3. New Graphics-Card Details: Everyone wants to know what the next big GPU architecture from ATI or Nvidia is going to be like. We heard all about the G80 (GeForce 8800) architecture weeks and months before its release.
Unfortunately, it was all wrong. The rumor mill painted the chip as having separate vertex and pixel-shader units instead of a unified architecture, and had the number and speed of the ALUs all wrong.
GPU makers are getting smart enough to purposefully misdirect the rumormongers, and they are tweaking and adjusting the shipping clock speeds and prices all the way up to just before launch.
As a fun exercise, look at the rumored "accurate" specs of ATI's R600 over the last year, and the G80 rumors for about six months before its launch last November. The architectural details and clock speeds change every few weeks.
4. The Beatles Online: I think, over the last two years, I have read about a dozen times that the Beatles catalog was going to finally be available on iTunes and other online music stores. And yet still, the only way to get "The White Album" is to go to a record store. Believe it when you see it.
5. Hot Game Exclusives: Hey, did you hear that "World of Warcraft" is coming to Xbox 360? Or PS3?
I sure have, about dozen times over the last year. Blizzard has even flat-out denied a console port, and yet this rumor keeps cropping up.

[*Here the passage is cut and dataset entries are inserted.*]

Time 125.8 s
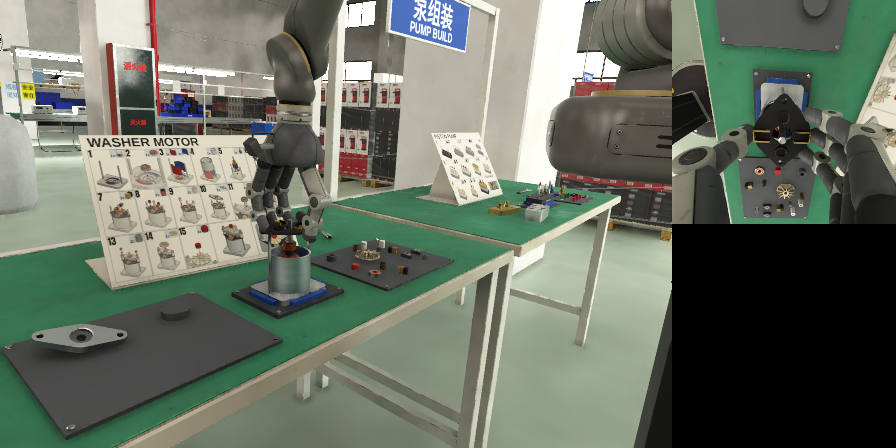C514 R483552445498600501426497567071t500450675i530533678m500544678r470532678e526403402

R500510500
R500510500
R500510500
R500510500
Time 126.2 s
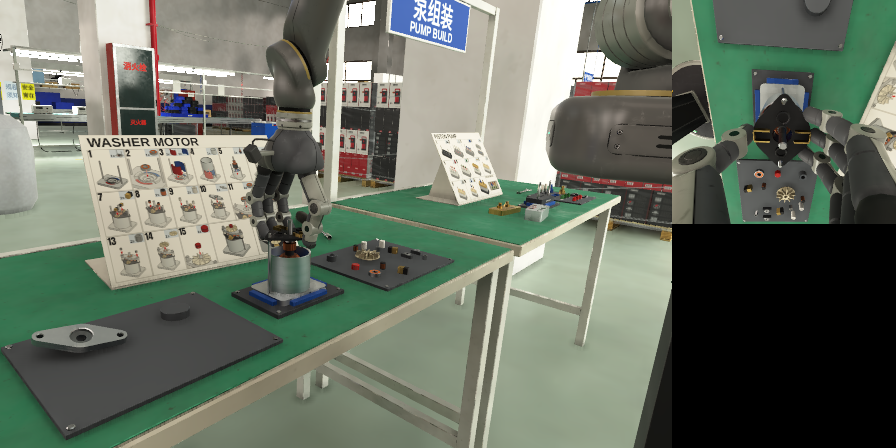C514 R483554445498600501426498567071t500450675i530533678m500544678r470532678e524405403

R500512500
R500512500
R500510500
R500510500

Similar "Gee, I love this game and I wish it was on this other system" rumors creep up constantly. "Metal Gear Solid 4" for Xbox 360, "Dead Rising" on PlayStation 3, "Halo" on Nintendo DS — the list of these rumors goes on and on.
Some of them might even have a grain of truth to them, in that the publishers might be in negotiations at the time the rumor hits.
Honestly, many of these negotiations don't go anywhere, and sometimes the publishers just flat-out reconsider. Sometimes leaked information kills the deal.
And of course, much of the time it just didn't have a grain of truth to begin with.
Playing "what if" and speculating about future products is part of what makes the 'net fun, but it tends to get out of hand. Generally a rumor is only as reliable as the site it was originally sourced from.
If you track the source of info back to a small site you never heard of, odds are it's not good info. Just relax, be patient while you wait for official confirmation, and when something seems like the world's biggest scoop, read the article carefully and pay close attention to the source.